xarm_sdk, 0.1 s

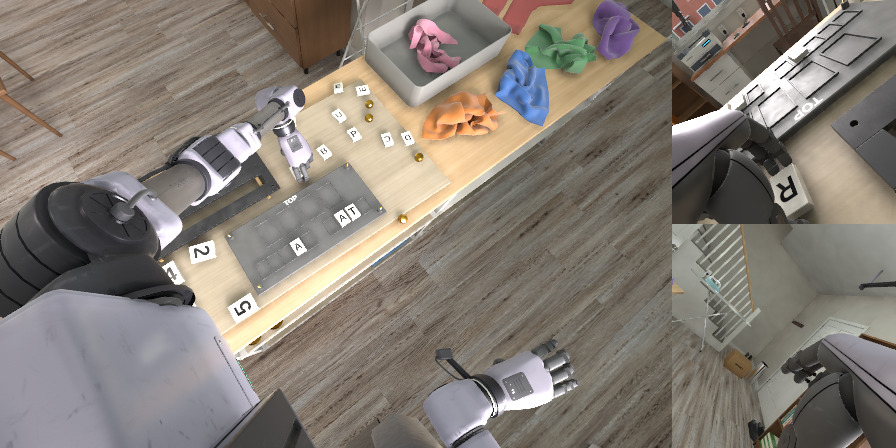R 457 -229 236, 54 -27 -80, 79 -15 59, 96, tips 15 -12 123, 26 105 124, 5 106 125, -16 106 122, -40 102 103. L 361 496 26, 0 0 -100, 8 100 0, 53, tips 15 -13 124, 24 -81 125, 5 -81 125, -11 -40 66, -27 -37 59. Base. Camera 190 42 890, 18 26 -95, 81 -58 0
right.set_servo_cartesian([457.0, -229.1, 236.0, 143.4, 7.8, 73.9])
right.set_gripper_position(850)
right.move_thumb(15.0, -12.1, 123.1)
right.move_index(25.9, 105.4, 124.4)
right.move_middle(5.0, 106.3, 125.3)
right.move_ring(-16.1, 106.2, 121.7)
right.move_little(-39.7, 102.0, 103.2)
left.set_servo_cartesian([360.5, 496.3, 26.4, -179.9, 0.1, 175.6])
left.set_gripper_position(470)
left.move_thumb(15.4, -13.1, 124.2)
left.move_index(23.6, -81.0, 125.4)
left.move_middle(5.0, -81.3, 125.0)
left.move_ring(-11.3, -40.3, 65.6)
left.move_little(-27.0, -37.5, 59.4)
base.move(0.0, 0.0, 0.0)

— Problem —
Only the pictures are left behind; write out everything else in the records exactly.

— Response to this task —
xarm_sdk, 0.1 s

R 457 -229 236, 54 -27 -80, 79 -15 59, 96, tips 15 -12 123, 26 105 124, 5 106 125, -16 106 122, -40 102 103. L 361 496 26, 0 0 -100, 8 100 0, 53, tips 15 -13 124, 24 -81 125, 5 -81 125, -11 -40 66, -27 -37 59. Base. Camera 190 42 890, 18 26 -95, 81 -58 0
right.set_servo_cartesian([457.0, -229.1, 236.0, 143.4, 7.8, 73.9])
right.set_gripper_position(850)
right.move_thumb(15.0, -12.1, 123.1)
right.move_index(25.9, 105.4, 124.4)
right.move_middle(5.0, 106.3, 125.3)
right.move_ring(-16.1, 106.2, 121.7)
right.move_little(-39.7, 102.0, 103.2)
left.set_servo_cartesian([360.5, 496.3, 26.4, -179.9, 0.1, 175.6])
left.set_gripper_position(470)
left.move_thumb(15.4, -13.1, 124.2)
left.move_index(23.6, -81.0, 125.4)
left.move_middle(5.0, -81.3, 125.0)
left.move_ring(-11.3, -40.3, 65.6)
left.move_little(-27.0, -37.5, 59.4)
base.move(0.0, 0.0, 0.0)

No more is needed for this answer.